Should anti-bank activists picket executives' homes?
We've seen anti-bank protesters step up their activity lately. I can't remember a time when banks have prompted so many street demonstrations, which in general are a fine way for people to exercise their first amendments rights. But what about when protesters show up at the homes of executives and lobbyists?
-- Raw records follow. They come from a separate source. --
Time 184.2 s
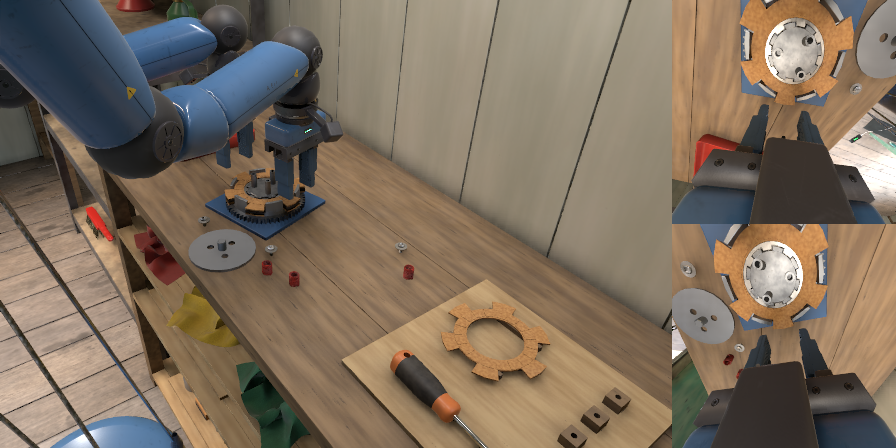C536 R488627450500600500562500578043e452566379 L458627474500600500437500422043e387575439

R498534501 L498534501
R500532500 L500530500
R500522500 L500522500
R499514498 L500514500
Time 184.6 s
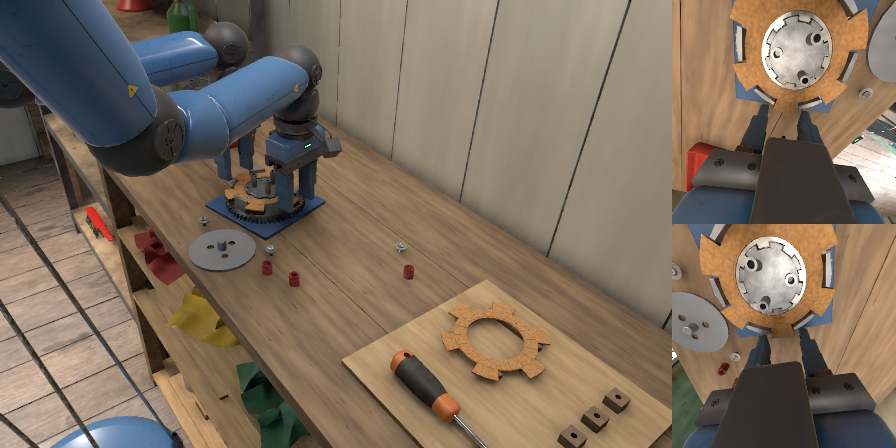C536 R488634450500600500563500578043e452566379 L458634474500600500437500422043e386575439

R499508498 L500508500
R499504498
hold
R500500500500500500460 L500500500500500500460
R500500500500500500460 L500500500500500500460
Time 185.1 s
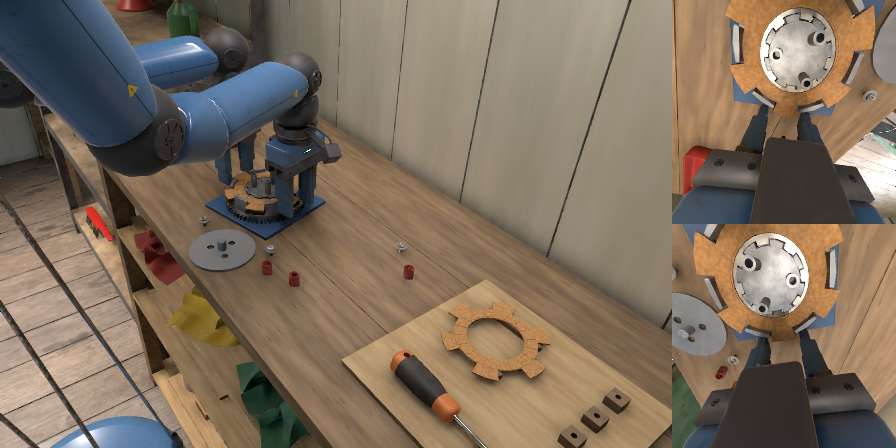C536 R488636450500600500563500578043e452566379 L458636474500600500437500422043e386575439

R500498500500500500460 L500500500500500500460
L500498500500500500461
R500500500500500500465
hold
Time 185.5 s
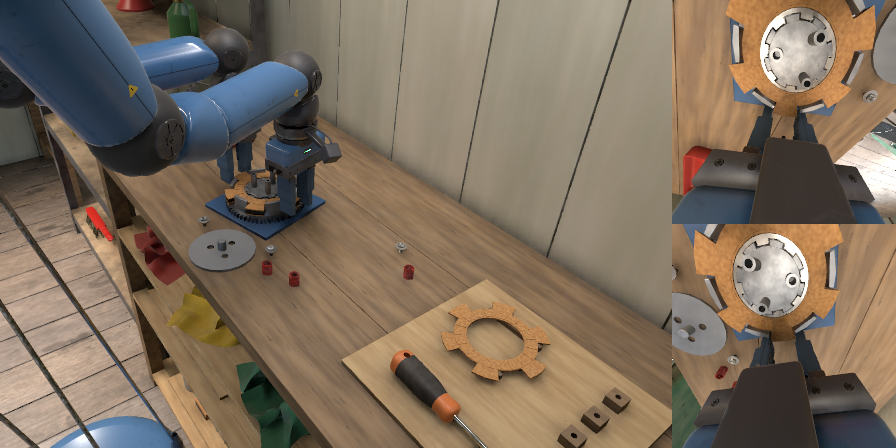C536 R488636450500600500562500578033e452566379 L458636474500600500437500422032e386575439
We saw this at the home of a few AIG executives. We saw it more recently in Washington, D.C., when protests organized by the Service International Employees Union (SEIU) and Chicago-based National People's Action were staged outside the homes of Gregory Baer, a deputy counsel for Bank of America, and Peter Scher, an executive and lobbyist for JPMorgan Chase. Protesters chanted "Bank of America: bad for America." Baer just happens to live next door to a Fortune journalist who wrote:
"Waving signs denouncing bank ‘greed,' hordes of invaders poured out of 14 school buses, up Baer's steps, and onto his front porch. As bullhorns rattled with stories of debtor calls and foreclosed homes, Baer's teenage son Jack-- alone in the house--locked himself in the bathroom. ‘When are they going to leave?' Jack pleaded when I called to check on him.
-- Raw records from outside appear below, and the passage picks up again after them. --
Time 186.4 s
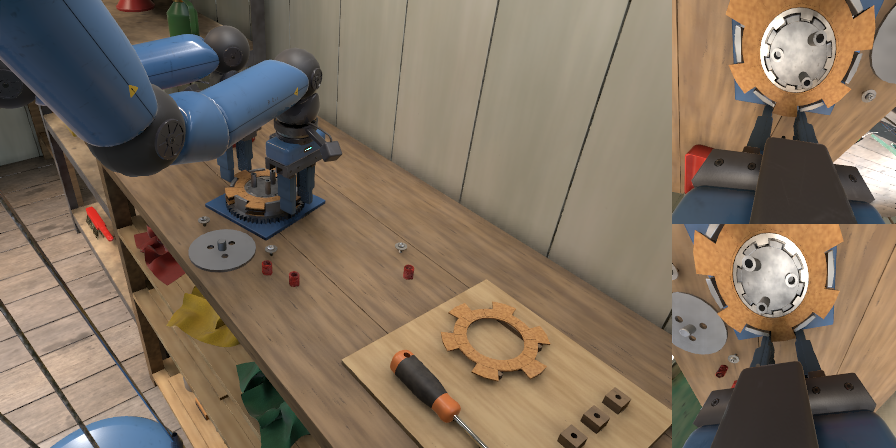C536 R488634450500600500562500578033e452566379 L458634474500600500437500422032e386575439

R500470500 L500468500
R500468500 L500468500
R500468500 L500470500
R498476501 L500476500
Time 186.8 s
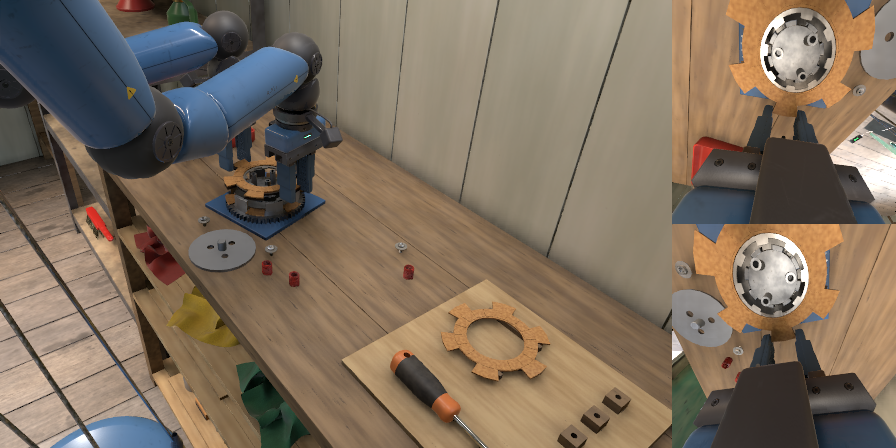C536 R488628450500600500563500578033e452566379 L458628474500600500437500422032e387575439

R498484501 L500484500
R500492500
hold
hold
"Baer, on his way home from a Little League game, parked his car around the corner, called the police, and made a quick calculation to leave his younger son behind while he tried to rescue his increasingly distressed teen. He made his way through a din of barked demands and insults from the activists who proudly ‘outed' him, and slipped through his front door.
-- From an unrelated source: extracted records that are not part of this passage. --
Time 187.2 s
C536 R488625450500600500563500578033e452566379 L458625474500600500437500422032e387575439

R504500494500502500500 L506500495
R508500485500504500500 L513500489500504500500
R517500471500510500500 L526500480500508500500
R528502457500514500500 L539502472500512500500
" ‘Excuse me,' Baer told his accusers, ‘I need to get into the house. I have a child who is alone in there and frightened.' "
The journalist called the protest "a mob."
The SEIU added to the story. It says Easton "came storming across her lawn, screaming at us to shut up and go away--telling us we had no business being there." It notes that Easton is married to a former lobbyist turned Republican strategist and consultant to corporate clients, suggesting she was too cozy with the banks. It called her Fortune article a rant.